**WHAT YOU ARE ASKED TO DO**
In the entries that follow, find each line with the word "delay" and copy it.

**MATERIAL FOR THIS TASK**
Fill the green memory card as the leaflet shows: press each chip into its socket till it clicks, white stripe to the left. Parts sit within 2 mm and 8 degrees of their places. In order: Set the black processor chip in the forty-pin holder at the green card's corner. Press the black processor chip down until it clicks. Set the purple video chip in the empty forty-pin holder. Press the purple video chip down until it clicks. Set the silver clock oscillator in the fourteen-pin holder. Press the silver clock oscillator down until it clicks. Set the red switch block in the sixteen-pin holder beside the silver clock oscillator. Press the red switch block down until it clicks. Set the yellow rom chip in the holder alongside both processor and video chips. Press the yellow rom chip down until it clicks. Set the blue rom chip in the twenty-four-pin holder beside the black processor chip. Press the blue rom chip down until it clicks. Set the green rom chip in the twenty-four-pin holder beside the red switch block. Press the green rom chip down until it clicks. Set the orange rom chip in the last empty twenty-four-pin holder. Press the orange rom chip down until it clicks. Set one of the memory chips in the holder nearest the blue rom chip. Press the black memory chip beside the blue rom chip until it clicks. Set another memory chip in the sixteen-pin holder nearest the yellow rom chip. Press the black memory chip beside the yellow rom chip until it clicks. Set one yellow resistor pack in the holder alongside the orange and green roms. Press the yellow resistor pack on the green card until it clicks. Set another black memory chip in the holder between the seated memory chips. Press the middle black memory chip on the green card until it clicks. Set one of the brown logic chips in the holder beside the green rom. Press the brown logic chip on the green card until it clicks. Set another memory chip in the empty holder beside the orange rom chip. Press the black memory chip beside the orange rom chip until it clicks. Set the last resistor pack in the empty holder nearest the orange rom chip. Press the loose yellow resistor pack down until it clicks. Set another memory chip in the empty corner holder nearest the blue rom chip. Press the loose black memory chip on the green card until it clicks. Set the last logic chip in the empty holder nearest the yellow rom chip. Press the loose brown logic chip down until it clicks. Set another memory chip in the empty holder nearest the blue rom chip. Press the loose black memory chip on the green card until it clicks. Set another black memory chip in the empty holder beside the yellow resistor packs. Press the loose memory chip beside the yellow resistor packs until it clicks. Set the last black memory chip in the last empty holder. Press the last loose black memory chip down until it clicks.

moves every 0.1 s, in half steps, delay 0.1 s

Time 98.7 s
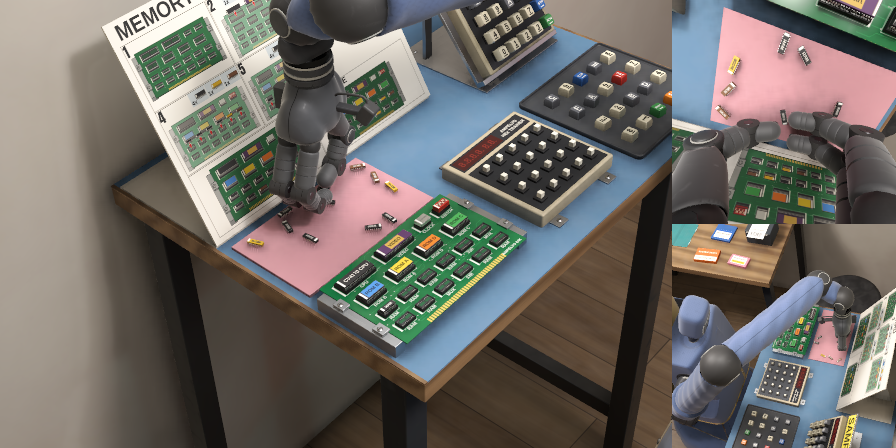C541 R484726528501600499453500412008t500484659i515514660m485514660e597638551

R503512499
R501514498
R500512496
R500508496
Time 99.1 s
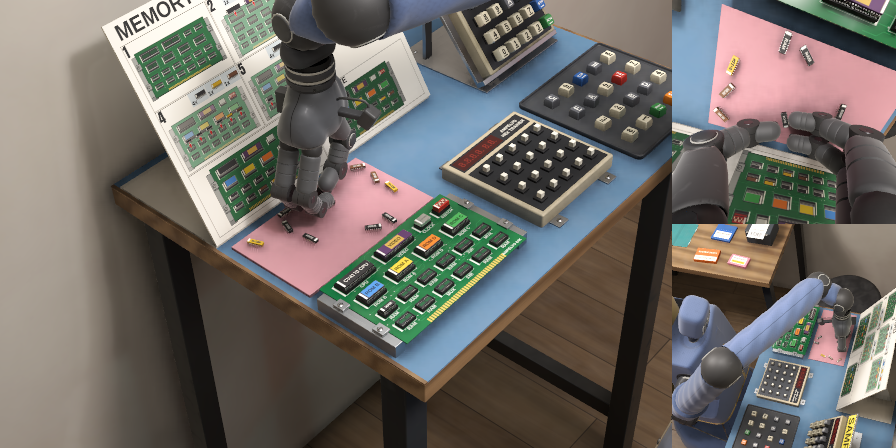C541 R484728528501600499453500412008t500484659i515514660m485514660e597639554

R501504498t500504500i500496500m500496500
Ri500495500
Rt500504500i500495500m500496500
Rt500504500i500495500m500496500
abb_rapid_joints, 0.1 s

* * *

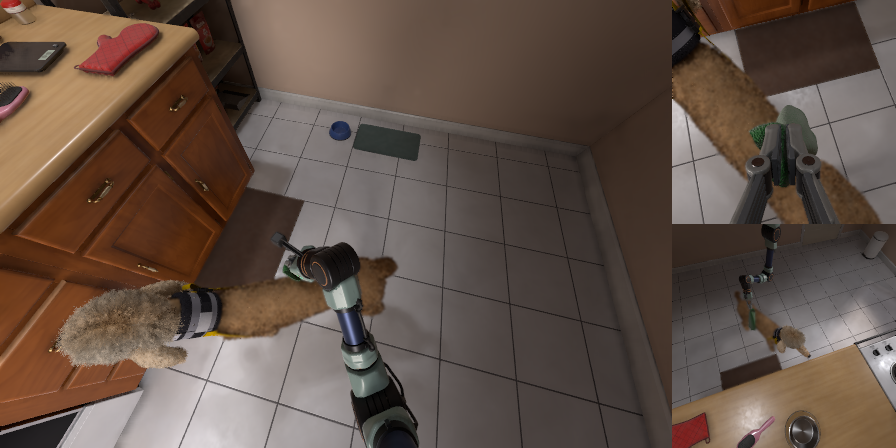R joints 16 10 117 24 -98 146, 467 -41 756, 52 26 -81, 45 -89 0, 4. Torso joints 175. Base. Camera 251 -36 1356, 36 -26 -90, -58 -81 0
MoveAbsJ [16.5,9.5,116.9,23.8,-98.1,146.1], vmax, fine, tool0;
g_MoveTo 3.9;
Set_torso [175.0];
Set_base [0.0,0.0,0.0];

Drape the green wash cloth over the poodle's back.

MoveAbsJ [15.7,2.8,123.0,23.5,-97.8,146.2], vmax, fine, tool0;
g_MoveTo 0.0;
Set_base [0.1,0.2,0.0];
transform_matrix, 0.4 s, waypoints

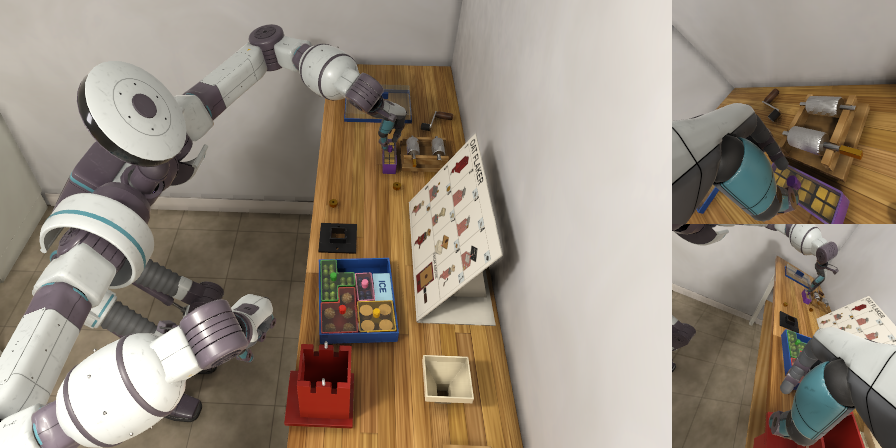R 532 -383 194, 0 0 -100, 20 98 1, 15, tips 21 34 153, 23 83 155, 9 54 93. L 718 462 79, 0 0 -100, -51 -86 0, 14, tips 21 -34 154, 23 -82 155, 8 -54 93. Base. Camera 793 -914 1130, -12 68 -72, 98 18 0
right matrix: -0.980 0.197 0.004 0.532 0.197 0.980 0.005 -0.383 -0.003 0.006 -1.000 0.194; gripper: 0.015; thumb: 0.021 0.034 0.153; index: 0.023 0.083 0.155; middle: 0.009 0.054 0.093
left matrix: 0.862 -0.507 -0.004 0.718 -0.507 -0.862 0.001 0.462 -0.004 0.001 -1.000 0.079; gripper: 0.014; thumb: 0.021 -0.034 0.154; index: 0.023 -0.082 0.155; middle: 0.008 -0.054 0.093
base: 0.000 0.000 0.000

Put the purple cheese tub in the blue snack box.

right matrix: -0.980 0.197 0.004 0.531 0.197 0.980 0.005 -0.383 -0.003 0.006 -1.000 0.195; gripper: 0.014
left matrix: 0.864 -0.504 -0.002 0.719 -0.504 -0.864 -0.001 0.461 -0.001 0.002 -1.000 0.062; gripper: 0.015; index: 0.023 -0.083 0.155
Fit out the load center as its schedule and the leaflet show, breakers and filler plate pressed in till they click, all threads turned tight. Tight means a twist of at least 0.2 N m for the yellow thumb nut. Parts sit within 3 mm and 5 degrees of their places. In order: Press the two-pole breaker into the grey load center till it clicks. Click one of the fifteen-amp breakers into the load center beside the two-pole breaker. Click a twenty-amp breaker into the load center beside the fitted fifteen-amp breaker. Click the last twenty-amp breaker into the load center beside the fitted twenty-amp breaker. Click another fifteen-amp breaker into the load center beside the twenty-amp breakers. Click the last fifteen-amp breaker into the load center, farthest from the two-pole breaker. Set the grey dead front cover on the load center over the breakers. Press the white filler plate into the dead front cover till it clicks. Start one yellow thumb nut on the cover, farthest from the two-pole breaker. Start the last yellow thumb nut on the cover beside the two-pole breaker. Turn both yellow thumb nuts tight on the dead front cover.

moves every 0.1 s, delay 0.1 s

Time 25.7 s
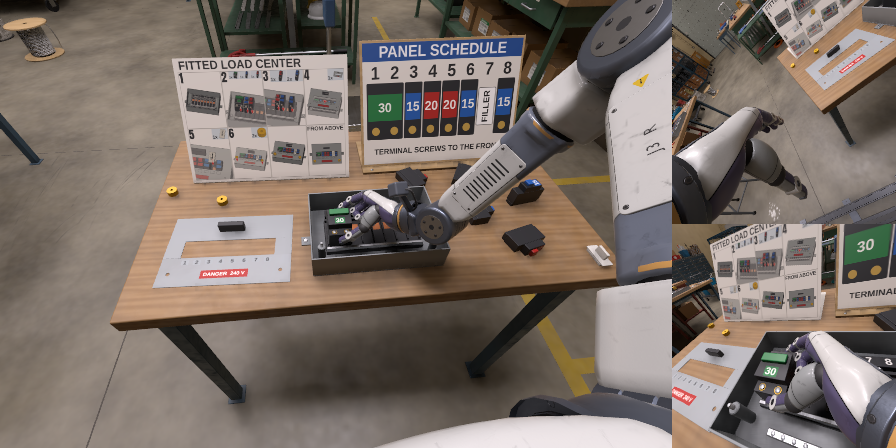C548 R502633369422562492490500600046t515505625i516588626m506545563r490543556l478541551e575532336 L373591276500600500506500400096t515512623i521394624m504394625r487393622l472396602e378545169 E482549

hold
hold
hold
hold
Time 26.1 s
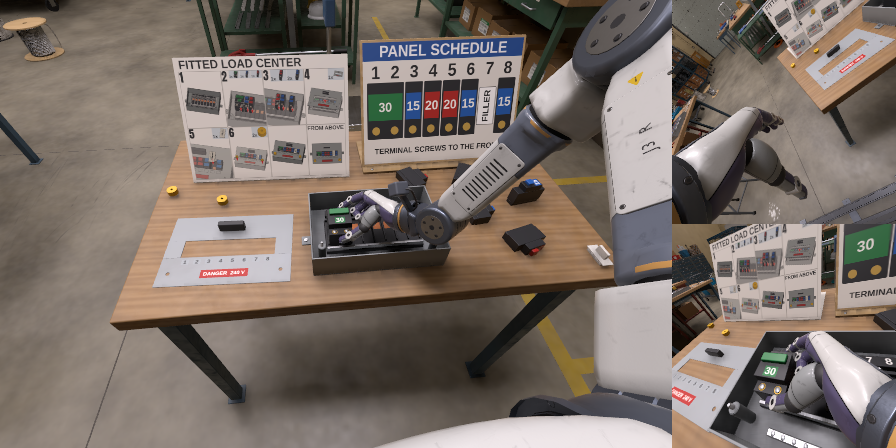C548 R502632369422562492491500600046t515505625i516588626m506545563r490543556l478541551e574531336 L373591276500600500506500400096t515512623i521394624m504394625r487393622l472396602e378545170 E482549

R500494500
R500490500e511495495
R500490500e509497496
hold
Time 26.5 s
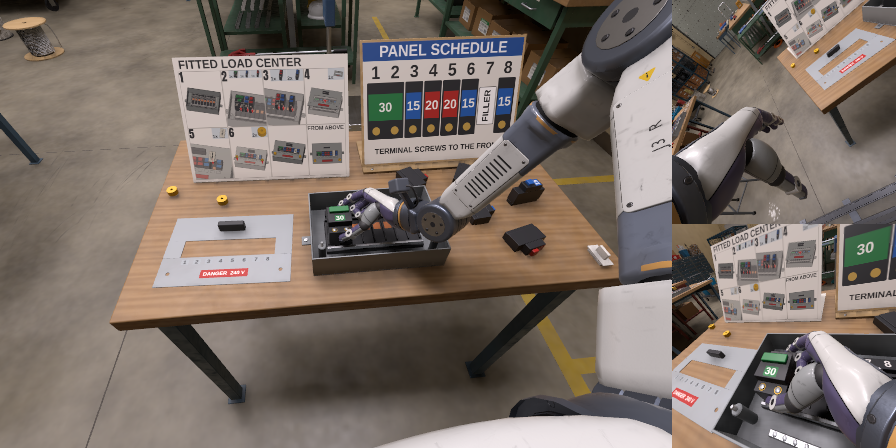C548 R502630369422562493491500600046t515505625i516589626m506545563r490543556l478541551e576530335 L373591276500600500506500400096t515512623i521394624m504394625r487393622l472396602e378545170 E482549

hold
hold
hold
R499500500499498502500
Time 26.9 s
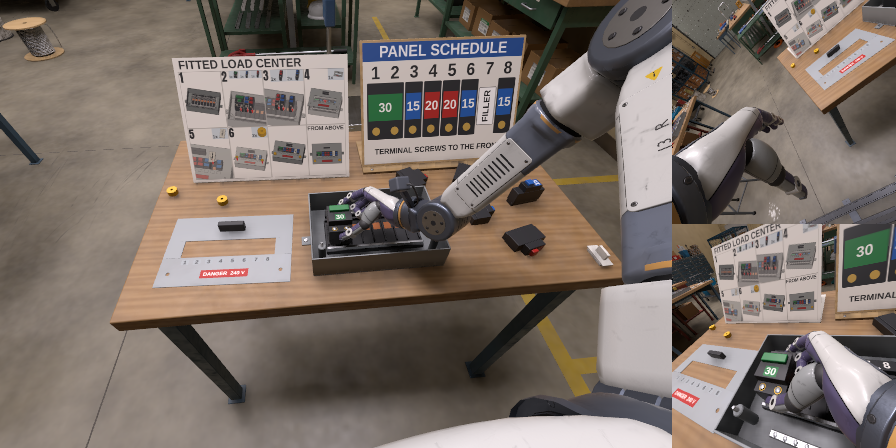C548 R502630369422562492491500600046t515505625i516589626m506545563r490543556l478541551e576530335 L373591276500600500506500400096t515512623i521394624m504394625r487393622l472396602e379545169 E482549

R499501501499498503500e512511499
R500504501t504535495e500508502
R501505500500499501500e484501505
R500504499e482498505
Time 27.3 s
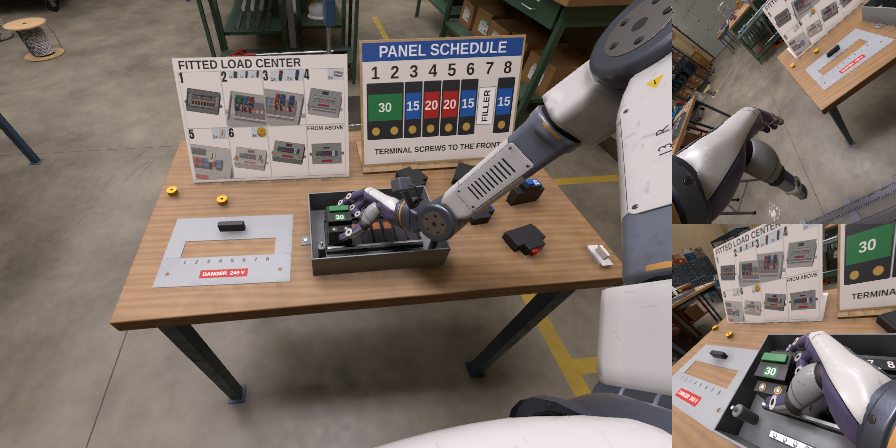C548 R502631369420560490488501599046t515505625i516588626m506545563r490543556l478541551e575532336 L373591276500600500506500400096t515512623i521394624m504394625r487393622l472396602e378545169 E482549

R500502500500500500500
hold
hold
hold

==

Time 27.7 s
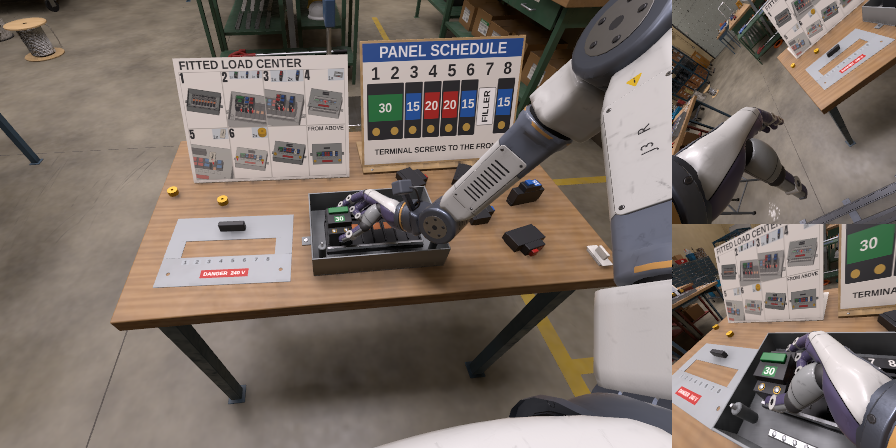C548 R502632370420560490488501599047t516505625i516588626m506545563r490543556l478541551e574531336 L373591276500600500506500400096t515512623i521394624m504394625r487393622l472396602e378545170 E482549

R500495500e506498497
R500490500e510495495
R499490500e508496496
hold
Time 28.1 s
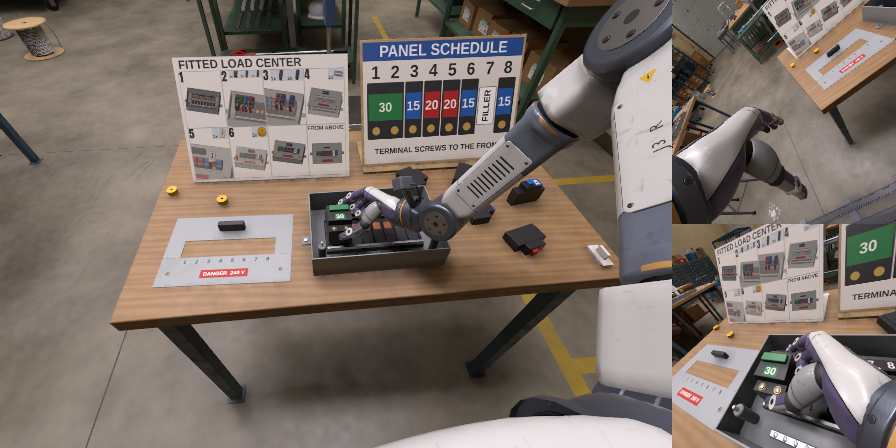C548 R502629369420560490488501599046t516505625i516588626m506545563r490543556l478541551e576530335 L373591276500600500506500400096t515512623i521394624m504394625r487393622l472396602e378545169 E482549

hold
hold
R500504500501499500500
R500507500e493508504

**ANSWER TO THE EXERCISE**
moves every 0.1 s, in half steps, delay 0.1 s
moves every 0.1 s, delay 0.1 s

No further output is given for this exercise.